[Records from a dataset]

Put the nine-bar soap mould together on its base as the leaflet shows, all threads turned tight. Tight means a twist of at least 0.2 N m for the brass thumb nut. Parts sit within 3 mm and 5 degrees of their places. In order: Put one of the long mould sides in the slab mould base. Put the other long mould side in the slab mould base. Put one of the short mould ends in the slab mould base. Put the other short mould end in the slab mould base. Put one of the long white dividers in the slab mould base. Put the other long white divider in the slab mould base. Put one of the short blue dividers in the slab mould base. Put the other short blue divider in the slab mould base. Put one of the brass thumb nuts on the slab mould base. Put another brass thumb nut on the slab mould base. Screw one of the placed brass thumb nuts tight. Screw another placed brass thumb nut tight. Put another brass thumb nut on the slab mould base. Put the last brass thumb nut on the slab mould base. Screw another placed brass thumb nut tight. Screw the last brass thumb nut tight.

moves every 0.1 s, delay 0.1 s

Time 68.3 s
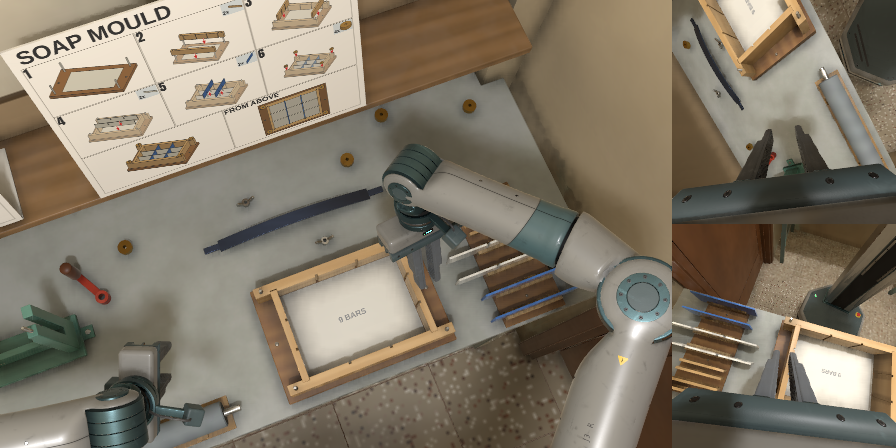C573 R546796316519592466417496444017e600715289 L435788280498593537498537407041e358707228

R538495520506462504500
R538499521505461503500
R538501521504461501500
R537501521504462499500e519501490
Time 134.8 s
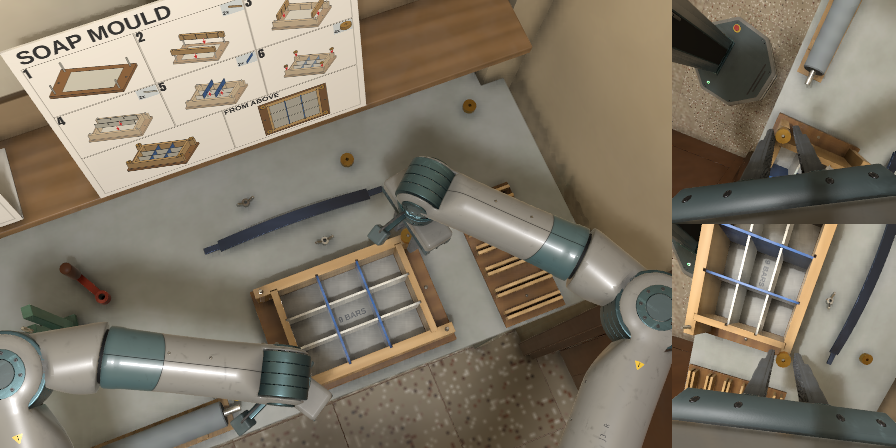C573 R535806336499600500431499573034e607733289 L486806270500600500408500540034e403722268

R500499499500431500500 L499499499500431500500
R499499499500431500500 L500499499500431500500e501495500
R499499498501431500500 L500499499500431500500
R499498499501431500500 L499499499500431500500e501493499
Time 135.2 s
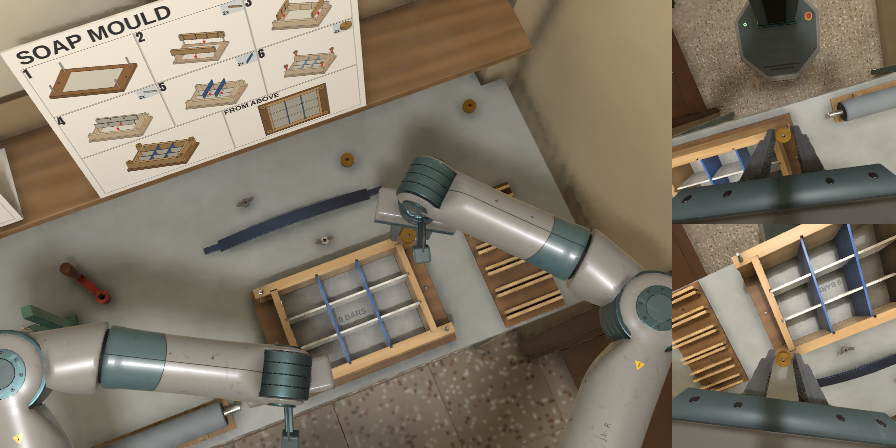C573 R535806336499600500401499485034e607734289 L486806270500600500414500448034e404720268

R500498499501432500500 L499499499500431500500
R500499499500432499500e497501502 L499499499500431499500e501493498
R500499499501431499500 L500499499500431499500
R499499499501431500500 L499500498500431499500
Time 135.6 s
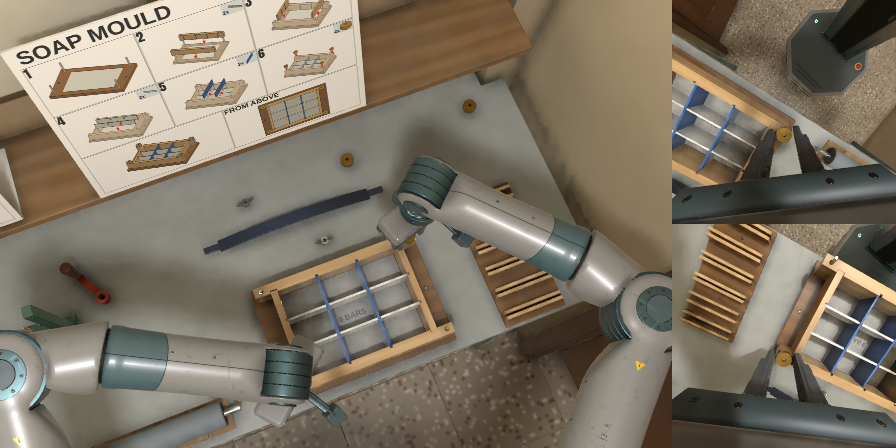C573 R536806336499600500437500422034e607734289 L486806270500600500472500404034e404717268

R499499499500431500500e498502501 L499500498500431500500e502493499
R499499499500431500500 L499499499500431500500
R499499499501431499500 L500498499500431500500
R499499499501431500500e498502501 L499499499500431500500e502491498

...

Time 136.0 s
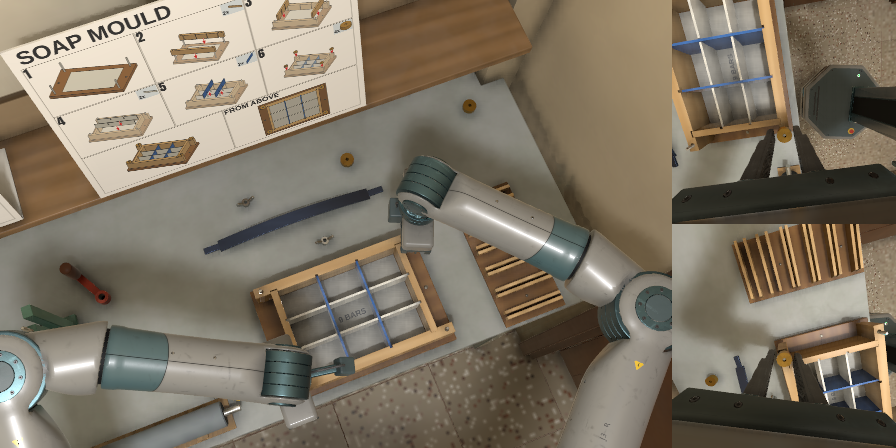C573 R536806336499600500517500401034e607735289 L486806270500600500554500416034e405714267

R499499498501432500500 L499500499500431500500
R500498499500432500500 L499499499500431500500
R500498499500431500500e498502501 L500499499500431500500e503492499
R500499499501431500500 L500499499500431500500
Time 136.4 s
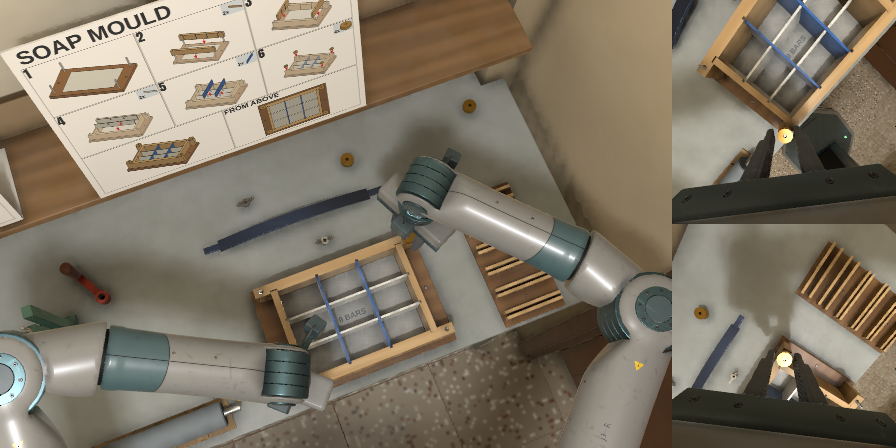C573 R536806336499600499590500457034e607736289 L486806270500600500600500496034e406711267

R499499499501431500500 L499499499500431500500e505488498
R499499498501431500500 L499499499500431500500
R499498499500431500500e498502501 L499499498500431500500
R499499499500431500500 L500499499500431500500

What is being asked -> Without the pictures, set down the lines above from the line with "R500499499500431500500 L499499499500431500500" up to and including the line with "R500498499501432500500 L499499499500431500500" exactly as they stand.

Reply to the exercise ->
R500499499500431500500 L499499499500431500500
R499499499500431500500 L500499499500431500500e501495500
R499499498501431500500 L500499499500431500500
R499498499501431500500 L499499499500431500500e501493499
Time 135.2 s
C573 R535806336499600500401499485034e607734289 L486806270500600500414500448034e404720268

R500498499501432500500 L499499499500431500500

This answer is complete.